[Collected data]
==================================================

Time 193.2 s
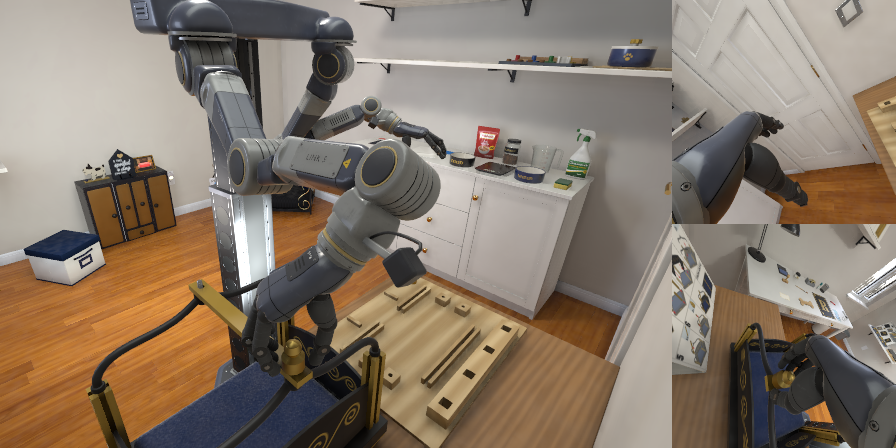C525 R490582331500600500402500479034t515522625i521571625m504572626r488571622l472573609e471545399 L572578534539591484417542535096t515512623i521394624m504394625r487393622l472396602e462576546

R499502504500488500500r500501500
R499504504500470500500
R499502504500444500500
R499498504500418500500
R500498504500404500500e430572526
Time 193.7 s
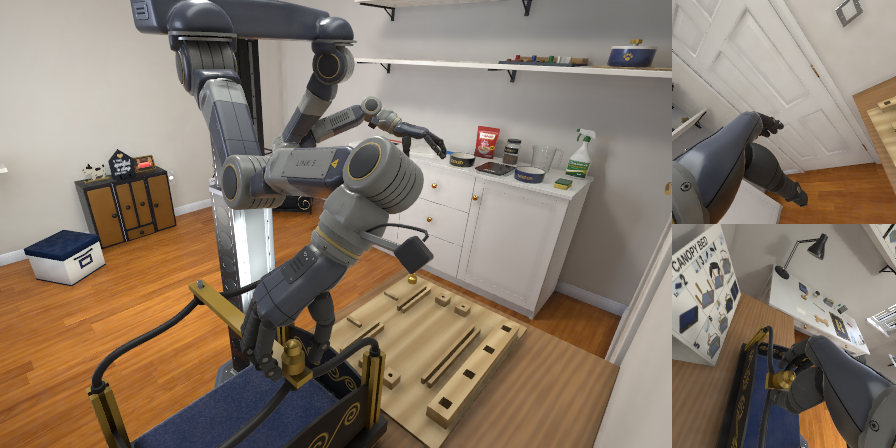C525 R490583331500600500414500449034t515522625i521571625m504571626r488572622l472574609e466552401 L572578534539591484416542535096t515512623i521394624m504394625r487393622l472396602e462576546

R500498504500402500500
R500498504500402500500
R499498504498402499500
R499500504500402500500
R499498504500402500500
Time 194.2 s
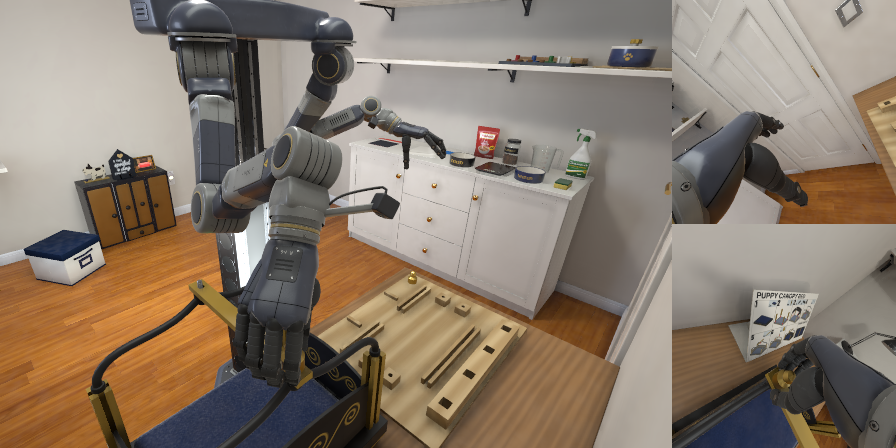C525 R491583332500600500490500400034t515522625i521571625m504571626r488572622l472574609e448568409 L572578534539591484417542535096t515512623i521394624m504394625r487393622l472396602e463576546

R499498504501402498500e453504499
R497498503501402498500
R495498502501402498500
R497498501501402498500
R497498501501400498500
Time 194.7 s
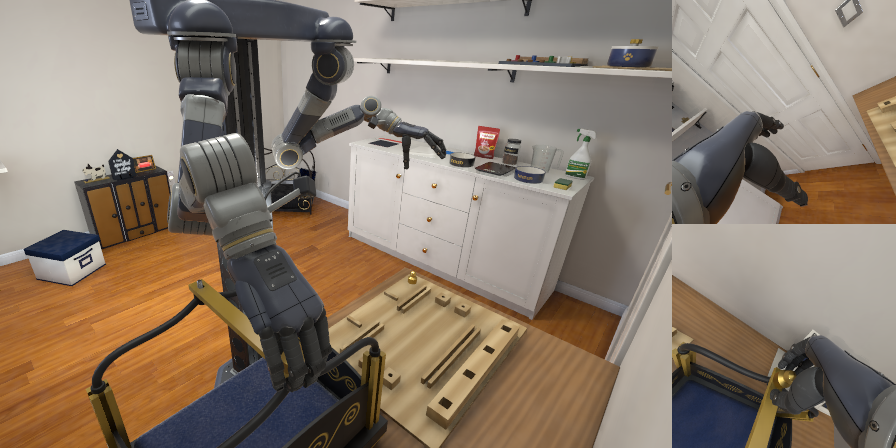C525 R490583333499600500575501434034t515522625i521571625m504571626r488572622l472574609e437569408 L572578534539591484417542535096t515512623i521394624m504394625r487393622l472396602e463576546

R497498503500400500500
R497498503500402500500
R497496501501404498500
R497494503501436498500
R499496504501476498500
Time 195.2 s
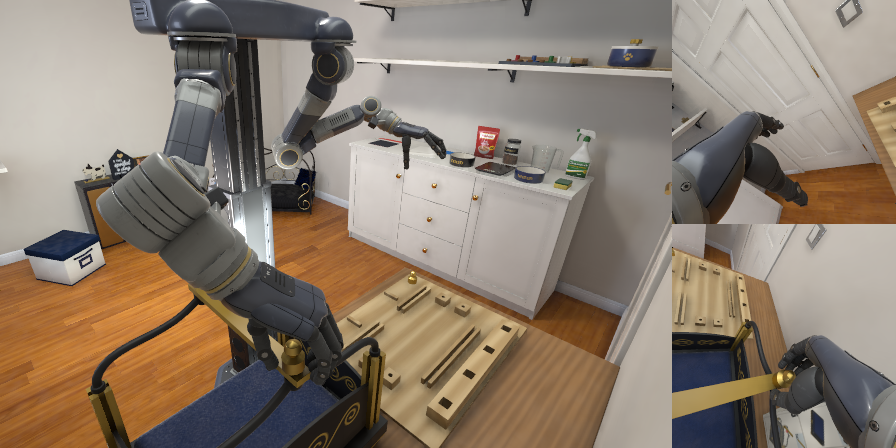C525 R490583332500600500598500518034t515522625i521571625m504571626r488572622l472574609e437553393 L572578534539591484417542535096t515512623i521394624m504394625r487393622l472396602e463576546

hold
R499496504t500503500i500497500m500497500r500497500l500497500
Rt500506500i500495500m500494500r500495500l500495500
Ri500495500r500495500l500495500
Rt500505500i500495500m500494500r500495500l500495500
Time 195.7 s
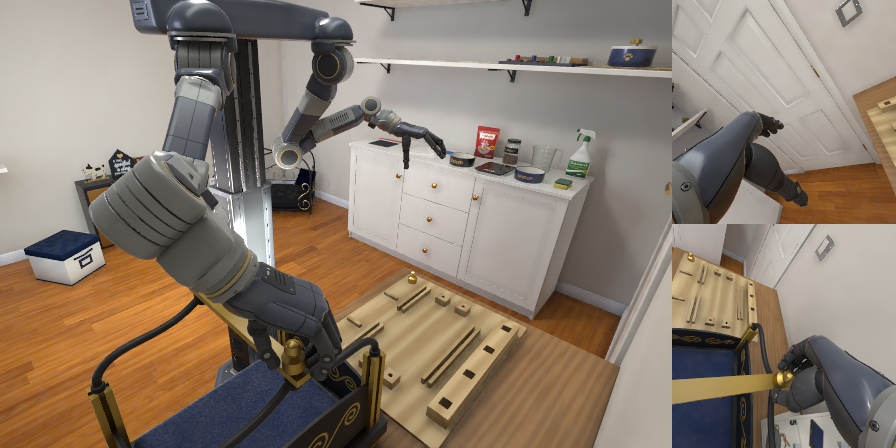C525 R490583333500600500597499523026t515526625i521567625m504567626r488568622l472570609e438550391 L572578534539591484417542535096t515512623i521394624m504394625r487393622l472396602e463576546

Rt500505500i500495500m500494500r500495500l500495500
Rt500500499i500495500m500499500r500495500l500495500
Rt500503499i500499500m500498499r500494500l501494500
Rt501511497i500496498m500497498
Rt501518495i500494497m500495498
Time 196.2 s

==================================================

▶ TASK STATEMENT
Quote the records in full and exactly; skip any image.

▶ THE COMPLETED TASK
Time 193.2 s
C525 R490582331500600500402500479034t515522625i521571625m504572626r488571622l472573609e471545399 L572578534539591484417542535096t515512623i521394624m504394625r487393622l472396602e462576546

R499502504500488500500r500501500
R499504504500470500500
R499502504500444500500
R499498504500418500500
R500498504500404500500e430572526
Time 193.7 s
C525 R490583331500600500414500449034t515522625i521571625m504571626r488572622l472574609e466552401 L572578534539591484416542535096t515512623i521394624m504394625r487393622l472396602e462576546

R500498504500402500500
R500498504500402500500
R499498504498402499500
R499500504500402500500
R499498504500402500500
Time 194.2 s
C525 R491583332500600500490500400034t515522625i521571625m504571626r488572622l472574609e448568409 L572578534539591484417542535096t515512623i521394624m504394625r487393622l472396602e463576546

R499498504501402498500e453504499
R497498503501402498500
R495498502501402498500
R497498501501402498500
R497498501501400498500
Time 194.7 s
C525 R490583333499600500575501434034t515522625i521571625m504571626r488572622l472574609e437569408 L572578534539591484417542535096t515512623i521394624m504394625r487393622l472396602e463576546

R497498503500400500500
R497498503500402500500
R497496501501404498500
R497494503501436498500
R499496504501476498500
Time 195.2 s
C525 R490583332500600500598500518034t515522625i521571625m504571626r488572622l472574609e437553393 L572578534539591484417542535096t515512623i521394624m504394625r487393622l472396602e463576546

hold
R499496504t500503500i500497500m500497500r500497500l500497500
Rt500506500i500495500m500494500r500495500l500495500
Ri500495500r500495500l500495500
Rt500505500i500495500m500494500r500495500l500495500
Time 195.7 s
C525 R490583333500600500597499523026t515526625i521567625m504567626r488568622l472570609e438550391 L572578534539591484417542535096t515512623i521394624m504394625r487393622l472396602e463576546

Rt500505500i500495500m500494500r500495500l500495500
Rt500500499i500495500m500499500r500495500l500495500
Rt500503499i500499500m500498499r500494500l501494500
Rt501511497i500496498m500497498
Rt501518495i500494497m500495498
Time 196.2 s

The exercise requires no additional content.